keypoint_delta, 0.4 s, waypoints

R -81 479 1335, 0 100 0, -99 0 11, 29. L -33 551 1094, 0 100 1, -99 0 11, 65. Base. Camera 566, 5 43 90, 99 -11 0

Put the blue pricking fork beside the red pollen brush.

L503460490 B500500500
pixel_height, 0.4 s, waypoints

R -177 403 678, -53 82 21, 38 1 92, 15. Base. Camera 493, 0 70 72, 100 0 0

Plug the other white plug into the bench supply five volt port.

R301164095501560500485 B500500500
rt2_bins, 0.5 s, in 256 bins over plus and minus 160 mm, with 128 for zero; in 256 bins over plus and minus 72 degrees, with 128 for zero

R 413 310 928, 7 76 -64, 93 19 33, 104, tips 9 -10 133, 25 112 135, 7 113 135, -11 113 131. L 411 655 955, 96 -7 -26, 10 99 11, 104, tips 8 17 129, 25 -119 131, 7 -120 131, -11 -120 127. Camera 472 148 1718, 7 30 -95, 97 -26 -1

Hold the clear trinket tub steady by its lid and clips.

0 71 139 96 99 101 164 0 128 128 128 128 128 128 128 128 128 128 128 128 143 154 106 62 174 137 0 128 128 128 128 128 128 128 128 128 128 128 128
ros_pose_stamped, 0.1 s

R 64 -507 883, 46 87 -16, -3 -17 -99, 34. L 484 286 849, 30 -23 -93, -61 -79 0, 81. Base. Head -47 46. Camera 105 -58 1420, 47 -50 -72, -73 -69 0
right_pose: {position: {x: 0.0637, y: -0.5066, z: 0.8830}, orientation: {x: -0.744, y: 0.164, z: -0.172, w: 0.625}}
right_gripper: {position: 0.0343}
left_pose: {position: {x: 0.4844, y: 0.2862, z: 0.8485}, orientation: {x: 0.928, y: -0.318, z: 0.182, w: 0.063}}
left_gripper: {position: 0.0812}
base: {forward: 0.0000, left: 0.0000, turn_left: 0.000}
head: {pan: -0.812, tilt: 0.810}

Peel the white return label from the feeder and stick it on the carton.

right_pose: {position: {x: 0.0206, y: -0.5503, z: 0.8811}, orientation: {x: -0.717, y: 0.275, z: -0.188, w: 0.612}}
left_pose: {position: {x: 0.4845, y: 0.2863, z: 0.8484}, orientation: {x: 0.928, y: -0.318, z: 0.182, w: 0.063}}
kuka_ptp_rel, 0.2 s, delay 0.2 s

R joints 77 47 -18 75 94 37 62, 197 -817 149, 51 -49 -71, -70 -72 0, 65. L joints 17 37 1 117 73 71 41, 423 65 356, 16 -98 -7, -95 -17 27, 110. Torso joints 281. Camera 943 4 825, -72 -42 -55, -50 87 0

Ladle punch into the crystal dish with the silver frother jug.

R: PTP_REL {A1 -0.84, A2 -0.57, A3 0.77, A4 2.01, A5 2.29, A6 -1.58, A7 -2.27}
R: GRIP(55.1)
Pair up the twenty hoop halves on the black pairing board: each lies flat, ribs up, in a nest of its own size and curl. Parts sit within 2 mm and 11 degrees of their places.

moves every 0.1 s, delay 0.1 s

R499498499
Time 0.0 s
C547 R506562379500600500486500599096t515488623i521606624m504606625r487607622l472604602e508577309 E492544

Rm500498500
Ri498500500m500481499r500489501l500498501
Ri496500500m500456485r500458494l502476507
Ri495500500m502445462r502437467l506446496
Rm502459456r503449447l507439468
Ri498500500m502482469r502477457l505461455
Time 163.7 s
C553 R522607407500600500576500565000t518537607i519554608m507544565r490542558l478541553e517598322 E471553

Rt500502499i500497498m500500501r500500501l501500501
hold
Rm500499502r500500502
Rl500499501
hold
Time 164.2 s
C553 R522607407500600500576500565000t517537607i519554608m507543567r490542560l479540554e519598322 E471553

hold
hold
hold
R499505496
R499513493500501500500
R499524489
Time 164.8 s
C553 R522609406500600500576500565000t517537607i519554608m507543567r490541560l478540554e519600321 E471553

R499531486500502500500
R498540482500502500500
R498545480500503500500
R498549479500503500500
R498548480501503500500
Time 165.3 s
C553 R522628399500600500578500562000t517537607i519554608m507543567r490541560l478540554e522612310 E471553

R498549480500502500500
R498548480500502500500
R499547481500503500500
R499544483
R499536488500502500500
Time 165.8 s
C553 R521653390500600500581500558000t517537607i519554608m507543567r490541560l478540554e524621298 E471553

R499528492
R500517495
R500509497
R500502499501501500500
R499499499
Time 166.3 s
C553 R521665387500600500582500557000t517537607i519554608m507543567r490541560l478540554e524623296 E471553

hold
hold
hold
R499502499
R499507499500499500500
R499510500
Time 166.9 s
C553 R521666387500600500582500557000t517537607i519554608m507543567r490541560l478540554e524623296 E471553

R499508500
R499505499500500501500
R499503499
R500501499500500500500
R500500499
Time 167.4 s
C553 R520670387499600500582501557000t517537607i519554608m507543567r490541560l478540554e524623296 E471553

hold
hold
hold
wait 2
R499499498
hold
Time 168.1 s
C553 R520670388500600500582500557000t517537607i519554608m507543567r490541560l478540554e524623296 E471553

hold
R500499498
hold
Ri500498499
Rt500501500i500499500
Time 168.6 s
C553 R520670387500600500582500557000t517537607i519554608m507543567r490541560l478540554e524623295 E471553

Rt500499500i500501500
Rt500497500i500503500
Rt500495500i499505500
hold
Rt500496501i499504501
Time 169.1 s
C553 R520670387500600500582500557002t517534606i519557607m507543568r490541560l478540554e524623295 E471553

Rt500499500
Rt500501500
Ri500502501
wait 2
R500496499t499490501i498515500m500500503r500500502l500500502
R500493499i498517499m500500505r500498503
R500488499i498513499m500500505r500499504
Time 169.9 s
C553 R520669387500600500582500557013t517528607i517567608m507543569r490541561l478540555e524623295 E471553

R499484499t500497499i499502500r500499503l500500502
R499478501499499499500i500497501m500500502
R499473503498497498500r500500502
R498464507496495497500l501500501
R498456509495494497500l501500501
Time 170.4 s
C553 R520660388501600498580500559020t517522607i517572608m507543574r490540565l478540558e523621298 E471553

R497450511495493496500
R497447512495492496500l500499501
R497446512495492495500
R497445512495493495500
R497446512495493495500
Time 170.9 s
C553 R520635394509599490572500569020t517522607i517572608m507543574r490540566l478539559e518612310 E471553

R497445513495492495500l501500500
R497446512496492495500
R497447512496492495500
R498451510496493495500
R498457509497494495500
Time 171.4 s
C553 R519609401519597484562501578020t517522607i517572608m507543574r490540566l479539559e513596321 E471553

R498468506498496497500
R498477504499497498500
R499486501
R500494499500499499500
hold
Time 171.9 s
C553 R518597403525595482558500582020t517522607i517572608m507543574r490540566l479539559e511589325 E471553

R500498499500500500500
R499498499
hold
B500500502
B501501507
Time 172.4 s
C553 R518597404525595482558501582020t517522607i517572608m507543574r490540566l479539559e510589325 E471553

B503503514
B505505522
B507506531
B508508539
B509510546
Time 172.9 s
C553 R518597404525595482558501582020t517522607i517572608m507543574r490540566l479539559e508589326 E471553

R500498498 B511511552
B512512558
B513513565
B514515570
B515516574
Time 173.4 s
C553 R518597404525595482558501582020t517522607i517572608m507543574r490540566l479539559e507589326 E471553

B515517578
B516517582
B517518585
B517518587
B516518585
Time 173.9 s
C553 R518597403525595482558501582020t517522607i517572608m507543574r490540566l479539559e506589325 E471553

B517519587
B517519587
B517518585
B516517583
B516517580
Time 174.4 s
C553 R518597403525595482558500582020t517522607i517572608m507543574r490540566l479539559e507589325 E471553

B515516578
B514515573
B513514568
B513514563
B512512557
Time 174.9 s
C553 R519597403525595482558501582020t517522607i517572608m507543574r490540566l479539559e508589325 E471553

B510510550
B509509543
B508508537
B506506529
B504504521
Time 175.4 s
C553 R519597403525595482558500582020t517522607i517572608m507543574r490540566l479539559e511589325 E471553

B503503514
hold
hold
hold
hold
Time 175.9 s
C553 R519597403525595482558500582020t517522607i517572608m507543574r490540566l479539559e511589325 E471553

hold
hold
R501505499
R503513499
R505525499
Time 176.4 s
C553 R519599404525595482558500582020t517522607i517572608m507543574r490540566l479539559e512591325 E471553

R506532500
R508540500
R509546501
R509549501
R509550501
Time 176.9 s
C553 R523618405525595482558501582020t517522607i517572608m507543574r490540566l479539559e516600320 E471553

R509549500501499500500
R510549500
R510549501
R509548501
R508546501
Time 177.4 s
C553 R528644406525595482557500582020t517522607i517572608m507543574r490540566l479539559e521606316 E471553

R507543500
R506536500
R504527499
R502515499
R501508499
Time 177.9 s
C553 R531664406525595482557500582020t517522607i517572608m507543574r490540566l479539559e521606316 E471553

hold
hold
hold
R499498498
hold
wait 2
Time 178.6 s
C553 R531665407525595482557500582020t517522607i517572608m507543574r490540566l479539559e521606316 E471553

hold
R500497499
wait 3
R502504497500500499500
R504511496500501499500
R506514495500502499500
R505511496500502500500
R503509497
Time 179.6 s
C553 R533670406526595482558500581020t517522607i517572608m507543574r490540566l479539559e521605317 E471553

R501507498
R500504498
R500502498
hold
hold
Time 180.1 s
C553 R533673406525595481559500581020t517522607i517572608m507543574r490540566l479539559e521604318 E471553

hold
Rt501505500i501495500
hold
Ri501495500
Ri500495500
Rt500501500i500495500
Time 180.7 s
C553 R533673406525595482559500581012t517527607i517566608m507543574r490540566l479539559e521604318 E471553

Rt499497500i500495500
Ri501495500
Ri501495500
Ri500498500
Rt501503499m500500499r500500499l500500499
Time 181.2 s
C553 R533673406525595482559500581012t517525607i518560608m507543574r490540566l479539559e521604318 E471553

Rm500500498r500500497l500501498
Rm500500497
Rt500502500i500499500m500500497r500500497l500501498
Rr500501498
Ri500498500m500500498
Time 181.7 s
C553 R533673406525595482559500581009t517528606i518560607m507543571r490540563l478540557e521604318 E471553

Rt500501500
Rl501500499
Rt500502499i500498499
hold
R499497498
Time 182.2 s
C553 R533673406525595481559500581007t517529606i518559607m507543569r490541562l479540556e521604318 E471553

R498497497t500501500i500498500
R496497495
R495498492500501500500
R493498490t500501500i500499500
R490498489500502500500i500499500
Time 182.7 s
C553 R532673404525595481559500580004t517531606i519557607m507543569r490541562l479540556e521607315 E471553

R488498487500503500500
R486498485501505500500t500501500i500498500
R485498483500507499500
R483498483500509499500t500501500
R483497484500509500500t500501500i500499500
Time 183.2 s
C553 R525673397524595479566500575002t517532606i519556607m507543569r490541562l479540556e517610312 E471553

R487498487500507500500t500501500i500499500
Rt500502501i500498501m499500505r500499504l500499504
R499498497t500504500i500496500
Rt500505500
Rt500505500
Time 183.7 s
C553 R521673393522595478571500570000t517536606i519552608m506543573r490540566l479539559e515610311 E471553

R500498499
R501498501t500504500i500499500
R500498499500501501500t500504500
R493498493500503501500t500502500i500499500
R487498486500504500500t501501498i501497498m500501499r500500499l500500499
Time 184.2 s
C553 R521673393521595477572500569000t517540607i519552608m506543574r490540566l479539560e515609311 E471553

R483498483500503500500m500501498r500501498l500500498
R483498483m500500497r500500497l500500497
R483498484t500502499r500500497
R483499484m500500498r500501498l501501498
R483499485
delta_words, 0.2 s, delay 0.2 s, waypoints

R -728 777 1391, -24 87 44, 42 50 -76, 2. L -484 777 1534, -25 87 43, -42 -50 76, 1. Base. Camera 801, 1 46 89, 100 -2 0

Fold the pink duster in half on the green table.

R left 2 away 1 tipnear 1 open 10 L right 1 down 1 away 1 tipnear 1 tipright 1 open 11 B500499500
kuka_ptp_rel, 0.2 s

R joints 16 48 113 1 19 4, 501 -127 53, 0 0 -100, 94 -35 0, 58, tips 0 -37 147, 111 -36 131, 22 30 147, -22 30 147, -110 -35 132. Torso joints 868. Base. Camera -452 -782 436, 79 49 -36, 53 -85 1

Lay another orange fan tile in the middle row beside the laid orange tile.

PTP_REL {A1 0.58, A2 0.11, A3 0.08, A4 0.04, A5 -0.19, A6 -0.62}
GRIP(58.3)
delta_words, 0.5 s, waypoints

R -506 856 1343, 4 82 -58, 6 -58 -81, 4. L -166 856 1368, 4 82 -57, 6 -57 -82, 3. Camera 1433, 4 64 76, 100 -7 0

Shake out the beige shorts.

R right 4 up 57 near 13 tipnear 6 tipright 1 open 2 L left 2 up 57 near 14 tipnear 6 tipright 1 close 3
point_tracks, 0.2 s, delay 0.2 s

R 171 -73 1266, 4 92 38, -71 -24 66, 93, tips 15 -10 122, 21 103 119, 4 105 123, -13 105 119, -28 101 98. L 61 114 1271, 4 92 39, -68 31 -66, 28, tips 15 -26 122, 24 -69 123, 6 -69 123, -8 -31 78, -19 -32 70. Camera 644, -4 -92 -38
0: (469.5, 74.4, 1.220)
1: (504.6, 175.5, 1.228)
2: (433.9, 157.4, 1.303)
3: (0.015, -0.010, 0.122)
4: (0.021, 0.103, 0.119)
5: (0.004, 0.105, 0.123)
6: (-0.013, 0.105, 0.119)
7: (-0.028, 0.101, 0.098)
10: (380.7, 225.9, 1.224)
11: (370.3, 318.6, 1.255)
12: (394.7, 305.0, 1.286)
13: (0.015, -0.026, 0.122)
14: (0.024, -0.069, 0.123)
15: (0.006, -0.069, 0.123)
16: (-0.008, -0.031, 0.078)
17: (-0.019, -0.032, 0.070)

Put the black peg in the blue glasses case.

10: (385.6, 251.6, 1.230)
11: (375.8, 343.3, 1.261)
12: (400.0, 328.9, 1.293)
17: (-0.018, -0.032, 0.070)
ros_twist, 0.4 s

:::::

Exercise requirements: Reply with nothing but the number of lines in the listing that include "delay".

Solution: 4